The components 1a, 1b are formed as thin layers that are shaped into a backrest or a seating surface. Depending on the weight of the vehicle occupant and the material-specific deformability of the components 1a, 1b, the components 1a, 1b may deform when the vehicle occupant sits on or leans against them. For example, a component 1a, 1b including a layer of plastic material may have a higher deformability than a component 1a, 1b which includes a layer of metal. The deformability hence is material-specific. In principle, the deformability may be definable by a chemical composition of the component 1a, 1b.

On the components 1a, 1b, through-holes are provided on each of three or four sections 2a, 2b, 2c, 2e, 2f, 2g. In principle, any number of sections may be provided on the components 1a, 1b, on which sections through-holes are arranged. The through-holes locally increase the deformability of the components 1a, 1b at the sections 2a, 2b, 2c, 2e, 2f, 2g. On each of the sections 2a, 2b, 2c, 2e, 2f, 2g more than fifty through-holes are provided. In principle, at least two through-holes may be provided on a section 2a, 2b, 2c, 2e, 2f, 2g in order to locally increase the deformability at the section 2a, 2b, 2c, 2e, 2f, 2g. A through-hole is formed by a slot-shaped opening in the components 1a, 1b.

A first section 2a is provided in a region of the first component 1a, against which a shoulder girdle of a vehicle occupant properly seated on the vehicle seat rests. The first section 2a therefore may give way due to the increased deformability, when the vehicle occupant leans against the first section 2a.

Second and third sections 2b, 2c laterally flank a back of a vehicle occupant properly sitting on the vehicle seat and, based on the back, are arranged on the first component 1a symmetrically with respect to each other. By the second and third sections 2b, 2c, the first component 1a is integrally divided into two first surface parts 11a, 11b and one second surface part 12a. The two first surface parts 11a, 11b protrude from the plane of the second surface part 12a in the direction of the vehicle occupant. The vehicle occupant is partly enclosed by the two first surface parts 11a, 11b proceeding from his back. The second and third sections 2b, 2c each form a curve element so that the two first surface parts 11a, 11b are obliquely arranged on the second surface part 12a. The two first surface parts 11a, 11b are arranged at an angle unequal to 180° or 360° relative to the second surface part 12a. In principle, the two first surface parts 11a, 11b may be angularly arranged at any angle with respect to the second surface part 12a. Additionally or alternatively, the two first surface parts 11a, 11b may be formed as a force-transmitting element, as it is described below.

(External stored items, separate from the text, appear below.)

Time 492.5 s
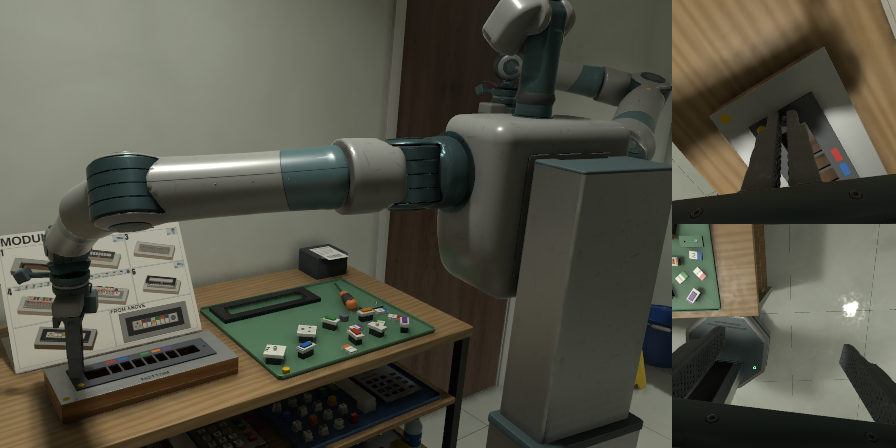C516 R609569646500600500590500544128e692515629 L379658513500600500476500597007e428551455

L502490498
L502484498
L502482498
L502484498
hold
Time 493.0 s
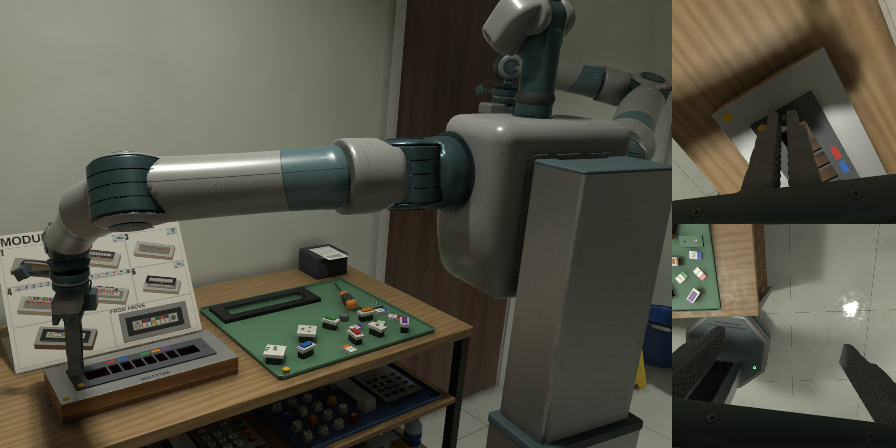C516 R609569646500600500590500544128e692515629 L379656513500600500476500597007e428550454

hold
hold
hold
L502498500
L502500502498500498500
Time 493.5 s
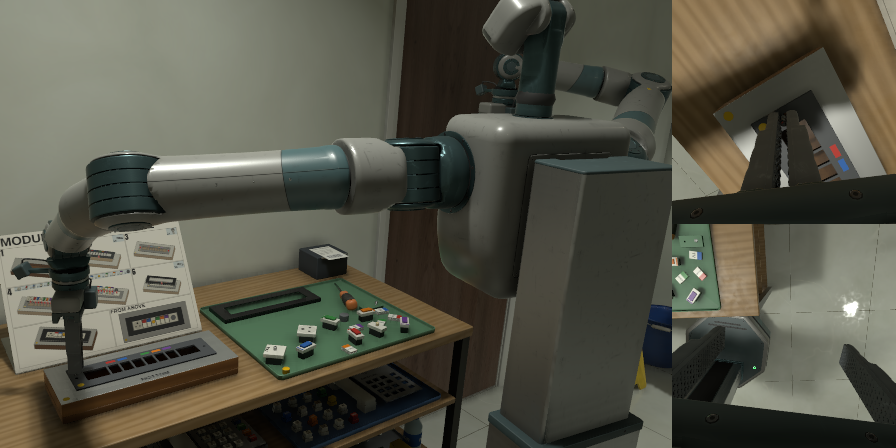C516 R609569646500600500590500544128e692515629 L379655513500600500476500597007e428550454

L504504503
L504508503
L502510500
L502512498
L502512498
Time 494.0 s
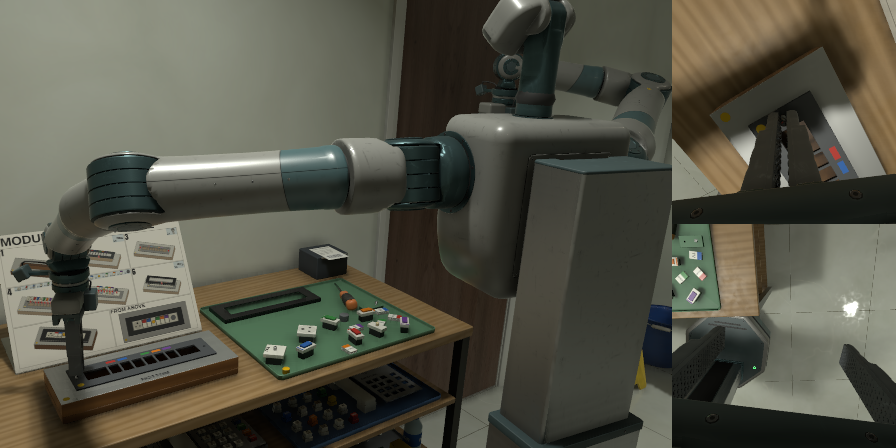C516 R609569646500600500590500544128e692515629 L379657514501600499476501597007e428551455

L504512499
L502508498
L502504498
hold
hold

The two first surface parts 11a, 11b each are pivotally articulated to the second surface part 12a via the second and third sections 2b, 2c. By shifting his weight, for example, the vehicle occupant may pivot the two first surface parts 11a, 11b relative to the second surface part 12 to an extent specified by the local deformability at the second or third section 2b, 2c. Hence, the two first surface parts 11a, 11b give way relative to the second surface part 12a, when the vehicle occupant leans against the same. In a region close to the shoulder girdle of the vehicle occupant, a width of the second and third sections 2b, 2c is greater than in a region close to the lower back of the vehicle occupant.

Fourth and fifth sections 2e, 2f laterally flank a vehicle occupant properly sitting on the second component 1b and are arranged symmetrically with respect to each other, based on the vehicle occupant. In a region close to the knee of the vehicle occupant, a surface area of the fourth and fifth sections 2e, 2f is greater than in a region close to the lower back of the vehicle occupant. By the fourth and fifth sections 2e, 2f, the second component 1b is integrally divided into two third surface parts 11c, 11d and a fourth surface part 12b. The two third surface parts 11c, 11d protrude from the plane of the fourth surface part 12b in the direction of the vehicle occupant. The vehicle occupant is partly enclosed by the two third surface parts 11c, 11d proceeding from his thighs.

The two third surface parts 11c, 11d each are pivotally articulated to the fourth surface part 12b via the fourth and fifth sections 2e, 2f. By shifting his weight, for example, the vehicle occupant may pivot the two third surface parts 11c, 11d relative to the fourth surface part 12b to an extent specified by the local deformability at the fourth or fifth section 2e, 2f. Hence, the two third surface parts 11c, 11d give way relative to the fourth surface part 12b, when the vehicle occupant leans against the same. As a result, the two third surface parts 11c, 11d transmit load forces resulting from the utilization of the second component 1b to the fourth surface part 12b. The fourth and the fifth section 2e, 2f therefore may be formed as a force-transmitting element. In principle, the fourth and the fifth section 2e, 2f may be formed as a curve element.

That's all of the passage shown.